Pain and Chronic Pain

Pain is always unwelcome but it does have a purpose as a short-term hazard warning.

If we were unable to feel pain we’d be in trouble. Pain is a useful call to action which is important for learning and survival – like the pain of treading on a pin or touching something hot.

“Acute” pain is what we call this short-term pain. It doesn’t describe the intensity, just the quick onset and short duration.

“Chronic” pain often describes ongoing pain that has failed to stop at the right time when its usefulness as a signal is over.
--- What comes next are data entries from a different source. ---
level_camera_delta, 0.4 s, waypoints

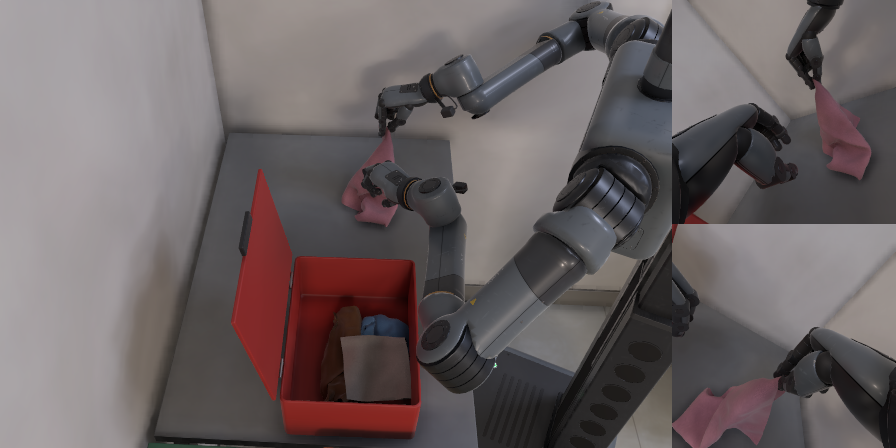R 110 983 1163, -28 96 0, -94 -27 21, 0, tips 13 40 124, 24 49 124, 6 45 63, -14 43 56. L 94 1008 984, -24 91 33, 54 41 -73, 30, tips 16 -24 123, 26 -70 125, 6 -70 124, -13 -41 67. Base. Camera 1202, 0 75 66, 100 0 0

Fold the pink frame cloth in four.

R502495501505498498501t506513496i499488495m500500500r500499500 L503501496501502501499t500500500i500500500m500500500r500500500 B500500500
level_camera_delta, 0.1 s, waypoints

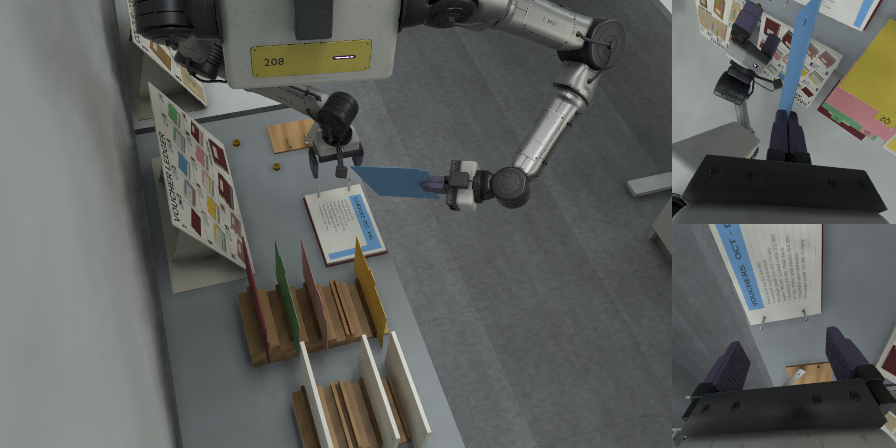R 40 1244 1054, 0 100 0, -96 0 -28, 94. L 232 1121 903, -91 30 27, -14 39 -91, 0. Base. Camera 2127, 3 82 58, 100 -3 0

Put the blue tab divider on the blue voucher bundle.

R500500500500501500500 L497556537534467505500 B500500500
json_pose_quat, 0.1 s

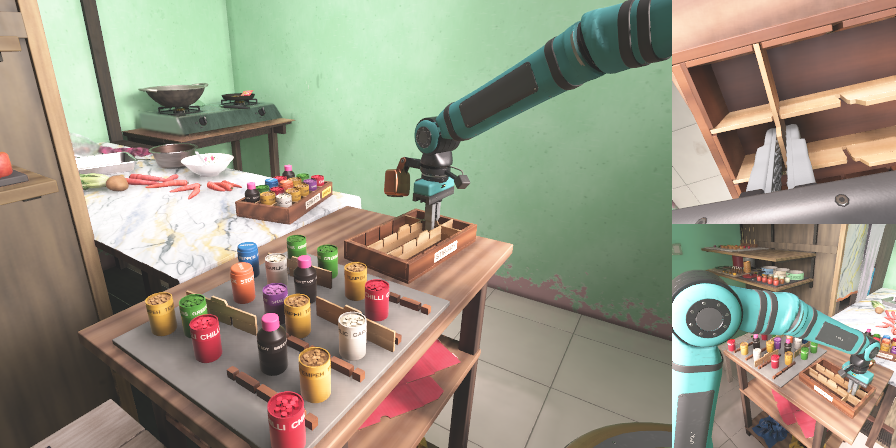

Obviously there are conditions and illnesses that themselves are ongoing and long-term pain is then part of a continuing unwellness. But chronic pain after musculoskeletal injury may often persist because the sensitivity and volume remain turned up beyond “normal tissue healing time”.

In chronic pain, it is believed that two different types of pain fibre which carry signals to the brain either stay permanently switched on or have their volume turned up in error and stick that way. These signals trick the brain into believing there is still ongoing damage and vulnerability in the body when this is not true.

For example in whiplash following car accidents there is a huge body of research that shows hurt is not the same as harm. This research found that the sooner people get going with normal activities after a whiplash injury, the sooner they recover from it.

Pain is not a simple on-off switch that is felt identically by different individuals. Being anxious or sad about your pain really can make it worse. Emotions are like amplifiers in your brain which can turn the volume of pain up or down. So a first-aider reassuring a casualty or a soldier fighting for survival can turn this volume down. In the same way as someone who fears a trip to the dentist can unwittingly turn the volume up.

Chronic pain is one of the biggest health problems worldwide and some 20% of adults experience it. It can lead people to live defensively in fear of pain and to stop trusting their bodies even though it may just be a feedback fault.

Understanding the original cause and effect and any maintaining factors in chronic musculoskeletal pain can be a great first step towards getting out of this unhelpful state.